Highwalls and Auger Holes. Opening deep mines on strip benches with auger holes is nothing new. The mining code requires 50’ of natural strata between drift openings. In the 70’s,miners crawled to the back of the auger holes and timbered their way to the surface. In the 80’s, we stopped entering the auger holes and began filling the entrance of the holes with timbers 10’ in length. This prevented the miners from having to enter these holes, but did not always provide the support necessary to have a stable highwall in all cases. Grouting the entire length of the auger holes now appears to be the best method. The strength of the grout can be changed at the time of mixing to suit the needs of the highwall. There is no reliable way to determine the strength of the webbing between the auger holes. The quality of the mine roof normally weakens as the coal seam outcrops with mud seams and cracks. Although the auger operator didn’t intend to cut the auger holes together, it sometimes happened.
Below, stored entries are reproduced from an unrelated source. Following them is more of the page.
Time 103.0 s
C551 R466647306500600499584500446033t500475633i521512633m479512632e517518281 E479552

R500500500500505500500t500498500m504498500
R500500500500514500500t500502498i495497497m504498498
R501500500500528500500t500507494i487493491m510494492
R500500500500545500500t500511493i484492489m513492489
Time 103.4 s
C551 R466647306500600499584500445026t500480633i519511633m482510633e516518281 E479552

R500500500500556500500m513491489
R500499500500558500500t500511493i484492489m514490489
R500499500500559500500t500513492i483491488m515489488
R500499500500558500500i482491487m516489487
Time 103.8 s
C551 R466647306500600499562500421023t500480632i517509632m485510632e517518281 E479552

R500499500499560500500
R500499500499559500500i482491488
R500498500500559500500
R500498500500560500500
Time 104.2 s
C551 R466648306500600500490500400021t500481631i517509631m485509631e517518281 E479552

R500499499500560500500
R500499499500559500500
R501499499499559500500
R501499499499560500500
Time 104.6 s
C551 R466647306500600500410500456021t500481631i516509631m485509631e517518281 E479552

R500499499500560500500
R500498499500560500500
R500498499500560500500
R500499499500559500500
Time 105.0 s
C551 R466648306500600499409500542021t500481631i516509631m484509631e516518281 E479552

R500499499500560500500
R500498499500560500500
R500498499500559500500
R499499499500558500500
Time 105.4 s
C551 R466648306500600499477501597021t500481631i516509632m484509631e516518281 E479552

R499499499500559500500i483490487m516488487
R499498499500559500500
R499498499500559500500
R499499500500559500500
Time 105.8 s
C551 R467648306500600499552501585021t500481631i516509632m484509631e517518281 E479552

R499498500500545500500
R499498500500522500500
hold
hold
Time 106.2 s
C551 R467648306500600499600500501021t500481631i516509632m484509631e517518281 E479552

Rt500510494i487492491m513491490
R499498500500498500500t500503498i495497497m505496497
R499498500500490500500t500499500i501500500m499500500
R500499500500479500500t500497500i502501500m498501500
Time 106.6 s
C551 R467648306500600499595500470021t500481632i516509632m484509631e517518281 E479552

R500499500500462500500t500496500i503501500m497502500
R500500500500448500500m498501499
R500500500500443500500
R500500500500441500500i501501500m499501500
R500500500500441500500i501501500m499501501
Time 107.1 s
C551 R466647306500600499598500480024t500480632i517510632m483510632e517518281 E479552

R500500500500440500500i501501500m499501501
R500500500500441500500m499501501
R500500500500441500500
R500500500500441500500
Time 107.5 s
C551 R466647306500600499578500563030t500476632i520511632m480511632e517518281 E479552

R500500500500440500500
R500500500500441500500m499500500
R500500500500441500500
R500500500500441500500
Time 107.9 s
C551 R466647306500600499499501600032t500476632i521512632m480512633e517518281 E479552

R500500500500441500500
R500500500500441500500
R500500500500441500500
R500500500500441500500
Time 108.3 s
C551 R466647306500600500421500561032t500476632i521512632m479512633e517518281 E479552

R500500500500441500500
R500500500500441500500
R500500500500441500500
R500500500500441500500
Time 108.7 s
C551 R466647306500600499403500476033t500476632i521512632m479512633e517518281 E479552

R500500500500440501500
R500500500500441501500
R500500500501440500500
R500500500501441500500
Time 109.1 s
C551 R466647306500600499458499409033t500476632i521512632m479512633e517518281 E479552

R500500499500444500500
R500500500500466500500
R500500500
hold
Some of these conditions can be observed from the surface of the face-up, but most often the holes cut together deep under the mountain and cannot be seen from the surface. Grout is thin enough to flow into all the voids creating a stronger foundation for the highwall to rest upon. Today, no one is exposed to the danger of entering the auger holes
Operator Protection System (OPS) An alternative means to safely support the mine roof when the automated temporary roof support system (ATRS) is unable to reach the roof has been developed. This re-usable roof support system was tested in Consolidation Coal Company’s Buchanan No. 1 mine, near Big Stone Gap, Virginia. The Virginia Division of Mines, MSHA, Heintzmann Corporation, and several mine operators developed the system based on 50-ton Heintzmann roof jacks. The system is assembled in an area of supported roof and is used for bolting overcasts, belt channels and cavities created by roof falls. Channel beams are used as a base similar to sled runners so the system can be pushed into the unsupported area with a scoop or roof bolter. Four 50-ton jacks support a network of steel beams and sliding canopies to protect the drill operators. Elk Run Coal Company and Heintzmann Corporation provided a demonstration of the OPS in the parking area of the training center. Roof specialists from MSHA’s Mount Hope and Madison offices and MHS&T’s Oak Hill and Danville offices were in attendance.
Roof Control Seminar
MHS&T roof control inspectors attended a roof control seminar at the Mine
Health and Safety Academy, Beckley WV on May 30 and 31. Representatives from
NIOSH, MSHA, and MSHA’s Technical Support group provided information about
remote control mining, ATRS extensions, pull tests, multiple-seam mining, and a
roof bolt jam nut problem that could only be observed after a roof fall
occurred. The jam nuts on some of the roof bolts are so strong that it caused
the expansion shell to twist upon installation and render the roof bolt
ineffective. If you observe this problem, (indicated by twisted leafs on
expansion shells after roof falls occur) it should be discussed with the roof
control inspector in your region. Representatives from Jenmar, Fosroc, Fletcher,
Excel Mining, and American Commercial introduced new technology that their
companies are developing for the coal industry. They displayed roof and spider
caps that are used in conjunction with the roof bolt plate to reduce the amount
and size of scaling roof materials. New flexible mine sealants are now available
to keep the air from the mine roof that is susceptible to scale. A new
computerized roof drill system now determines the type of roof material being
drilled, records the location and number of separations experienced while
drilling and downloads the information to a computer for later use.